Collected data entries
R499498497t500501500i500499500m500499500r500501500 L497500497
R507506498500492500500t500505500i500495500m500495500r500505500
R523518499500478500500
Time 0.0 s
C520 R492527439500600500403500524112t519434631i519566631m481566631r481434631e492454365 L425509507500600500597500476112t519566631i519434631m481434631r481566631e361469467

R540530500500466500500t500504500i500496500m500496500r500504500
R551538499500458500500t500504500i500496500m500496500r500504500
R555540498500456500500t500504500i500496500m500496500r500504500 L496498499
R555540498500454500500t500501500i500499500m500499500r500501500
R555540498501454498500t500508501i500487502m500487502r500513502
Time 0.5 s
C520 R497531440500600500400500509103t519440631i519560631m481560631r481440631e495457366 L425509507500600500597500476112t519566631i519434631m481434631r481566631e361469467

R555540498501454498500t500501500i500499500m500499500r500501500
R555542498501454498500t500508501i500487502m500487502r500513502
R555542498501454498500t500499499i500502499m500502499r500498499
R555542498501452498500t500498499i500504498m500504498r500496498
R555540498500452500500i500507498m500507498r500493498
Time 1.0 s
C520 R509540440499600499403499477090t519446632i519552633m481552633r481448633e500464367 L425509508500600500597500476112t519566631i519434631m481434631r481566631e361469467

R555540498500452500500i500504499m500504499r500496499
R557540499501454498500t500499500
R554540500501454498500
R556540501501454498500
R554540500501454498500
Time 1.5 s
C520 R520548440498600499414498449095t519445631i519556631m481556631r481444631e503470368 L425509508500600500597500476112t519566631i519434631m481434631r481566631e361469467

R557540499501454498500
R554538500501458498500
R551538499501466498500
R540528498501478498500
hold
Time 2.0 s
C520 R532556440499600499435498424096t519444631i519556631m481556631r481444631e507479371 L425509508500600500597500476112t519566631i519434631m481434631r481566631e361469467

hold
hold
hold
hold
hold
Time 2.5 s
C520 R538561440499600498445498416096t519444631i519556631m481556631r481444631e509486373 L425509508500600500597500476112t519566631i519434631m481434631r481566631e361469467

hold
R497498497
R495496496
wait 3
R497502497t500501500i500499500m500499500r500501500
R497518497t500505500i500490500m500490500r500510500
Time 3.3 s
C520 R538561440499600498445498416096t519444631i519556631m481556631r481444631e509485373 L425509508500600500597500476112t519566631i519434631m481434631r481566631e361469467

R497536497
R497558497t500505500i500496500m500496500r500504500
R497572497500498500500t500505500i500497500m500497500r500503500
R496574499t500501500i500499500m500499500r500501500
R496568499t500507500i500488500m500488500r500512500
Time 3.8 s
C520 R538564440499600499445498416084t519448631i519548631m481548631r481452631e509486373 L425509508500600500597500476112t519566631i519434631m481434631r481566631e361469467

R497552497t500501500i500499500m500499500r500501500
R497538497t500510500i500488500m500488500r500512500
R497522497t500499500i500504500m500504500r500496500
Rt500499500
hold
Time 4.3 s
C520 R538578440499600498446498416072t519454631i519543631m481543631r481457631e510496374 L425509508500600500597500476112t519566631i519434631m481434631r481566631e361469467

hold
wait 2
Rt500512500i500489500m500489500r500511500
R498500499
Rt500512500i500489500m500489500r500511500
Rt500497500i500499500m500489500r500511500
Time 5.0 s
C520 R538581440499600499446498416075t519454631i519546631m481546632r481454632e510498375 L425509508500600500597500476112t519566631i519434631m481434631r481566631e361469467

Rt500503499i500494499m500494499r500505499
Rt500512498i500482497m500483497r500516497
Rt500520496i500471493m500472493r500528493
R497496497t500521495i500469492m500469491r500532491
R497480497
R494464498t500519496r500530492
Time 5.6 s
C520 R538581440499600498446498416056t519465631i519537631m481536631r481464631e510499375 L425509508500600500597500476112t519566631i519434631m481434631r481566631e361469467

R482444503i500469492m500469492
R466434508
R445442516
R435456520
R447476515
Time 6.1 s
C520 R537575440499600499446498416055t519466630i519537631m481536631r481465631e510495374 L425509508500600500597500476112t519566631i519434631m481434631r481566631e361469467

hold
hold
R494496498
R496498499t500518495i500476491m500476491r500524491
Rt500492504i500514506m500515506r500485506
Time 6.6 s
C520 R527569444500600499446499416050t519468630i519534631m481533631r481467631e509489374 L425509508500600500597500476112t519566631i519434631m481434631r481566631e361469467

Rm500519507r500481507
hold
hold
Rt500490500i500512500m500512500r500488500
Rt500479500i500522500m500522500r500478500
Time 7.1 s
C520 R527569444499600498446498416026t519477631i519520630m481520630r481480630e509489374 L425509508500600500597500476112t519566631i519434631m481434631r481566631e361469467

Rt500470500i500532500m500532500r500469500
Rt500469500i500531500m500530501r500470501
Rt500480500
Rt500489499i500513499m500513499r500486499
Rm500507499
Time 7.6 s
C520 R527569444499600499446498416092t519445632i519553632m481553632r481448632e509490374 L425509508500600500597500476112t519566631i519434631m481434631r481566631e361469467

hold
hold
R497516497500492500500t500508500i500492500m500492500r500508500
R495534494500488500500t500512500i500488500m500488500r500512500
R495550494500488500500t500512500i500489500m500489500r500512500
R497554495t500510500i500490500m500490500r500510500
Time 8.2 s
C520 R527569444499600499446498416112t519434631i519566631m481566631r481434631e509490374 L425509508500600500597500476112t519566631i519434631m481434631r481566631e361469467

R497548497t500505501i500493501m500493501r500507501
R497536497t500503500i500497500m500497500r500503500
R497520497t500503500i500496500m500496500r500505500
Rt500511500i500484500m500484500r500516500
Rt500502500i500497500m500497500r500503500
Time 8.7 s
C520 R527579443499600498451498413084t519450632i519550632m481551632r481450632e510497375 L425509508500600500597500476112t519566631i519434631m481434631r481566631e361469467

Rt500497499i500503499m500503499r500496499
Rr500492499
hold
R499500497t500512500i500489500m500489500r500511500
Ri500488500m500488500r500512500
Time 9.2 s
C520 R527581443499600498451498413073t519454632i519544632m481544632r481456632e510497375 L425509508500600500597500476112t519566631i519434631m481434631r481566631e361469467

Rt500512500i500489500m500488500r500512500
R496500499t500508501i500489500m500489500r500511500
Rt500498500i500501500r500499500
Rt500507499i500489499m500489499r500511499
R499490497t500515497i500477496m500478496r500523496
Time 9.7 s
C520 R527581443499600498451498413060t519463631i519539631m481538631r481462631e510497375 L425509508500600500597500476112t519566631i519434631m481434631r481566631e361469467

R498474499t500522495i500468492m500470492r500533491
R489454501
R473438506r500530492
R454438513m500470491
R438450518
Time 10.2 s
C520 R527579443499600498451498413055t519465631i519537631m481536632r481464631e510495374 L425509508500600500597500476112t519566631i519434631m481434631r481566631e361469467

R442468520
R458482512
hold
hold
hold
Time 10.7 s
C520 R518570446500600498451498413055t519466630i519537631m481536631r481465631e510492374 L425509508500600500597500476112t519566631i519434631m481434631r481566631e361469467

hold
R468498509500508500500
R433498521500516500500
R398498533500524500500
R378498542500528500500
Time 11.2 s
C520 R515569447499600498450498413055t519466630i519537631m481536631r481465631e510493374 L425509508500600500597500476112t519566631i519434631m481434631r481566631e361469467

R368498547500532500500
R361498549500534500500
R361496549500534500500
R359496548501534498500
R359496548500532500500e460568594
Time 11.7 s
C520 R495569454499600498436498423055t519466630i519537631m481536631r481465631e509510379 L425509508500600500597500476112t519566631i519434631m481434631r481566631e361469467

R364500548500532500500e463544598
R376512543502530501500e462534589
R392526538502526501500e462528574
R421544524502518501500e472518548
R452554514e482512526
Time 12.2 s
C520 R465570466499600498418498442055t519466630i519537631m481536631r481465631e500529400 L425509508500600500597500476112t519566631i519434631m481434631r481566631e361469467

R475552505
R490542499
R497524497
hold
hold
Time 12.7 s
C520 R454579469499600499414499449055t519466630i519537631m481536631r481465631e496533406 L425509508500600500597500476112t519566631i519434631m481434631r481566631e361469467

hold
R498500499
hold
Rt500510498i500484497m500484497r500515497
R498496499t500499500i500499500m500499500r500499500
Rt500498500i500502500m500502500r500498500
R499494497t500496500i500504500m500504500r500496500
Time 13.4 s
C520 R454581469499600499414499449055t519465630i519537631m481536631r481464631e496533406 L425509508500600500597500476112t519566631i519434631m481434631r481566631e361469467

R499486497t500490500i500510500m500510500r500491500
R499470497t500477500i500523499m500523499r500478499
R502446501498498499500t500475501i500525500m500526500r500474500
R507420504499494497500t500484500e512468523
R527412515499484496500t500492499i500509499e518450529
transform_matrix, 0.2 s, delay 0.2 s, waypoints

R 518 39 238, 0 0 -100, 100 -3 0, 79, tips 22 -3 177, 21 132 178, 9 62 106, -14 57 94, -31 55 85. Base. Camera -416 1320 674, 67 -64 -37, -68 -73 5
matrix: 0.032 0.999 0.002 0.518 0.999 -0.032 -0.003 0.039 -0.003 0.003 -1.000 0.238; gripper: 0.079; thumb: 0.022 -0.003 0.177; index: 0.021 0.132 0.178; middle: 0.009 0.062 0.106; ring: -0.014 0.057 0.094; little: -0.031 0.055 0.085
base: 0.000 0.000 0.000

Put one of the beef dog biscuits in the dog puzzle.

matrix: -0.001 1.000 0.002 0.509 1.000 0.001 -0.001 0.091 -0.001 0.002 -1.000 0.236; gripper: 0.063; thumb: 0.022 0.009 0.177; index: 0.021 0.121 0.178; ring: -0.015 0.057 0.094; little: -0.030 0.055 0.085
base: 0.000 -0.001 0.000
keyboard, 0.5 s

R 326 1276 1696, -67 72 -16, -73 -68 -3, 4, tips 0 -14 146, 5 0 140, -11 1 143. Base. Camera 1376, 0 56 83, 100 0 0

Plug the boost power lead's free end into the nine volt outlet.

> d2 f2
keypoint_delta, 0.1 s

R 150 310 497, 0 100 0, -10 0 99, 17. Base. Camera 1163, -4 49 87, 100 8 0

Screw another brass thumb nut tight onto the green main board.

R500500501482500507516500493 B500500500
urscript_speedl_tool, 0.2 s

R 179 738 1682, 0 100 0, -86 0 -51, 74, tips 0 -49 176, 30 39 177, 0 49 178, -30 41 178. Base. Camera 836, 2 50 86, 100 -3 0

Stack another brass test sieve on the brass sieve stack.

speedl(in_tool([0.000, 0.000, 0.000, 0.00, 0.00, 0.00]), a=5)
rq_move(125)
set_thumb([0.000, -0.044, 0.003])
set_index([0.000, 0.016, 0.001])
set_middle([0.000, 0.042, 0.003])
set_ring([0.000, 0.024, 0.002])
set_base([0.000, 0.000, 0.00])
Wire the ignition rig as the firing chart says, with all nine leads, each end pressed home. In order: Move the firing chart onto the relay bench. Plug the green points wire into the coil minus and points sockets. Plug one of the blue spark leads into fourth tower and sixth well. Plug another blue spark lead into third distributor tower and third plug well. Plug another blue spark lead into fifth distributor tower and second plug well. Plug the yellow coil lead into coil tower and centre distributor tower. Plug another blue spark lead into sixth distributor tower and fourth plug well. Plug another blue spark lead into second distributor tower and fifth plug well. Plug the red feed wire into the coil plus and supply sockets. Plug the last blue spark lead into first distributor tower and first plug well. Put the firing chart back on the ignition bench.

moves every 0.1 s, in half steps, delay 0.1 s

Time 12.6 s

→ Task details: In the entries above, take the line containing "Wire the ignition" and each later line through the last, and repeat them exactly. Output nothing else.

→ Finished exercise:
Wire the ignition rig as the firing chart says, with all nine leads, each end pressed home. In order: Move the firing chart onto the relay bench. Plug the green points wire into the coil minus and points sockets. Plug one of the blue spark leads into fourth tower and sixth well. Plug another blue spark lead into third distributor tower and third plug well. Plug another blue spark lead into fifth distributor tower and second plug well. Plug the yellow coil lead into coil tower and centre distributor tower. Plug another blue spark lead into sixth distributor tower and fourth plug well. Plug another blue spark lead into second distributor tower and fifth plug well. Plug the red feed wire into the coil plus and supply sockets. Plug the last blue spark lead into first distributor tower and first plug well. Put the firing chart back on the ignition bench.

moves every 0.1 s, in half steps, delay 0.1 s

Time 12.6 s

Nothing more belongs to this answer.